Geistiges Leben können wir lernen. Beim Lernen sollte es a u c h darum gehen, dass wir geistiges Leben lernen. Vielleicht ist es sogar zutreffend zu sagen: Beim Lernen sollten wir vor allem geistiges Leben lernen. Das menschliche Leben ist anders als das der übrigen Lebewesen auf der Erde - vor allem durch das geistige Leben. In der Geschichte der Menschen gibt es viele Leiden, viele Plagen und Mühen und zu wenig Freude. Unsere Heimat ist die reiche und schöne Erde, auf der es Schönes und Gutes für alle geben kann. Wir Menschen haben allgemein eine reiche geistige Begabung: Damit sind für uns geistig viele Türen offen rund um die Erde, in die Wunder des Lebens, in die Wunder der Natur und zu ganz großen Wundern des Weltalls. Durch Lernen können wir immer wieder und ein Leben lang zur Freude des Staunens beim geistigen Reichtum dieser Wunder kommen. Solches Lernen ist für alle möglich, solche Lebensfreude durch Lernen sollte und müsste es für alle geben.
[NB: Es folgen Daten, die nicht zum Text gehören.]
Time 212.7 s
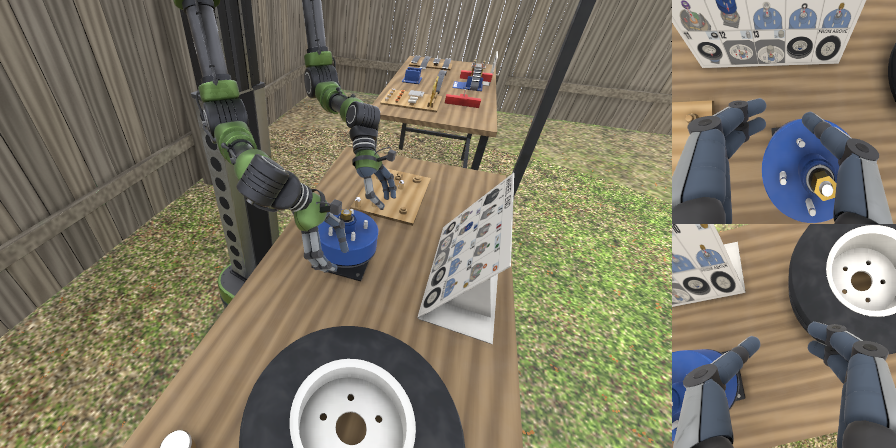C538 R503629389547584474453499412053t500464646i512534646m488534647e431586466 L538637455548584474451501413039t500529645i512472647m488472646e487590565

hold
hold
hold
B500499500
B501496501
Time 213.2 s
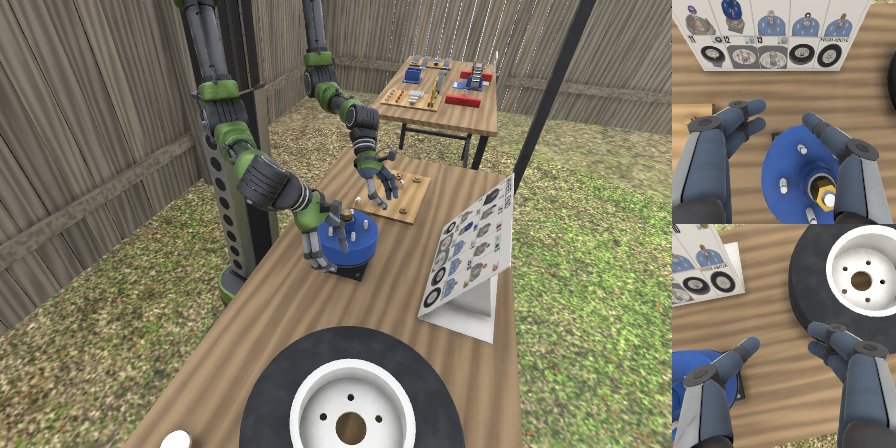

Und wo gibt es dieses Lernen? In unserer Lernfähigkeit durch die allgemeine geistige Begabung: Wir haben eine große Lernfähigkeit für die Wunder des Lebens, für die Wunder der Liebe, für die Wunder der Erde, für die Wunder der Natur, für die Wunder des Weltalls. Lerninhalte sind doch Spuren all dieser Wunder. Und wenn die Lerninhalte Spuren dieser Wunder bleiben, dann wird unser Lebensinhalt immer wieder und immer mehr bereichert von den Lerninhalten mit Spuren der Wunder.
Lerninhalte von den Wundern des Lebens, von den Wundern der Liebe, von den Wundern der Natur, von den Wundern der Erde, von den Wunder des Weltalls bereiten immer wieder Freude. Ein gläubiger Mensch bekennt dazu diesen Dank: Mit so vielen Wundern und so großen Wundern
bereitet uns der Himmel viel Lebensfreude.